VINF icon indicating copy to clipboard operation
VINF copied to clipboard

Refactor flow model with tf.bijector

Open pierresegonne opened this issue 4 years ago • 3 comments

I tried on my own to improve on the keras model implementation of the flows which in my opinion is not as adapted to handle probabilistic layers as what the tensorflow probability package provides. Nevertheless, this attempt failed and I opened a stackoverflow issue to see if anyone had a solution to the problem I encountered. See if any of the answers from https://stackoverflow.com/questions/61717694/embed-trainable-bijector-into-keras-model/62284510#62284510 are valid

pierresegonne avatar Jul 03 '20 06:07 pierresegonne

Any progress on this? Or a suggestion where to start?

kaijennissen avatar Jul 07 '21 16:07 kaijennissen

Hi @kaijennissen,

I did not come back to this issue since I created it, so unfortunately no progress has been made.

Happy to guide you, what's your motivation for wanting to use the tf.bijector ? :)

pierresegonne avatar Jul 08 '21 12:07 pierresegonne

Hi,

I'm interested in probabilistic deep learning and would like to use normalizing flows to build more expressive posteriors for the weights in a neural network. In my opinion tensorflow-probability already provides all the necessary pieces to build such a model (chain a few bijectors, use them to transform a base distribution and then learn the parameters of the bijector). I've build a small toy example which works as expected (code below). The next steps was be to build a cusom layer that could replace the DistributionLambda layer. But when subclassing the DistributionLambda layer the parameters of the bijector are not tracked (they are attributes of the class) . I thought you maybe came across similar problems? Or do you think this is the wrong way and I should subclass tf.keras.Layers?
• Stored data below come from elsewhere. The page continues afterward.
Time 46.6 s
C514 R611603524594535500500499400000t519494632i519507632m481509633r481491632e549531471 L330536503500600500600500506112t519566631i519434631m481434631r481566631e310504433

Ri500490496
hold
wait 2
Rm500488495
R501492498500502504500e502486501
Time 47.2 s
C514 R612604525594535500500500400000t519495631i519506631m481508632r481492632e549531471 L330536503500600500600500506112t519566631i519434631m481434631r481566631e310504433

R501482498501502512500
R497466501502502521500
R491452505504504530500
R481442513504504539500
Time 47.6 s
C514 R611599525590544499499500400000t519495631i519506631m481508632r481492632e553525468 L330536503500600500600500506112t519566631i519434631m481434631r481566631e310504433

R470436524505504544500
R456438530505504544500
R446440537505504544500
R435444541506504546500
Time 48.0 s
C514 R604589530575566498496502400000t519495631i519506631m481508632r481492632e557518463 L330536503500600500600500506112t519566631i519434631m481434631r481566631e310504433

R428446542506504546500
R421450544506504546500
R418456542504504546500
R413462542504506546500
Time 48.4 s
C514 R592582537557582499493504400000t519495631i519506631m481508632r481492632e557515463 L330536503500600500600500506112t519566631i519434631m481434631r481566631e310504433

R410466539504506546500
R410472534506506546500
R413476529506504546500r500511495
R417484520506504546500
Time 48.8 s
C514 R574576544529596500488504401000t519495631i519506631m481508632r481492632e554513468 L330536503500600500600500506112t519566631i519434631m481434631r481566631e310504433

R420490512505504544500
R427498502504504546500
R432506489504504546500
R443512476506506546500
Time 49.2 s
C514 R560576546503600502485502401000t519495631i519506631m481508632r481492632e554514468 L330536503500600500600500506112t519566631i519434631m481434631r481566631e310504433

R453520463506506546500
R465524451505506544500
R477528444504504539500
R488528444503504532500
def posterior_trainable_bijector(kernel_size, bias_size=0, dtype=None):
    n = kernel_size + bias_size
    c = np.log(np.expm1(1.0))

    return tf.keras.Sequential(
        [
            tfp.layers.VariableLayer(2 * n, dtype=dtype),
            tfp.layers.DistributionLambda(
                lambda t: tfp.distributions.TransformedDistribution(
                    tfd.Independent(
                        tfd.Normal(loc=tf.zeros(n), scale=tf.ones(n)),
                        reinterpreted_batch_ndims=1,
                    ),
                    tfp.bijectors.Chain(
                        bijectors=[
                            tfp.bijectors.Shift(t[..., n:]),
                            tfp.bijectors.Scale(
                                1e-5 + 0.01 * tf.math.softplus(c + t[..., :n])
                            ),
                        ]
                    ),
                )
            ),
        ]
    )

kaijennissen avatar Jul 08 '21 20:07 kaijennissen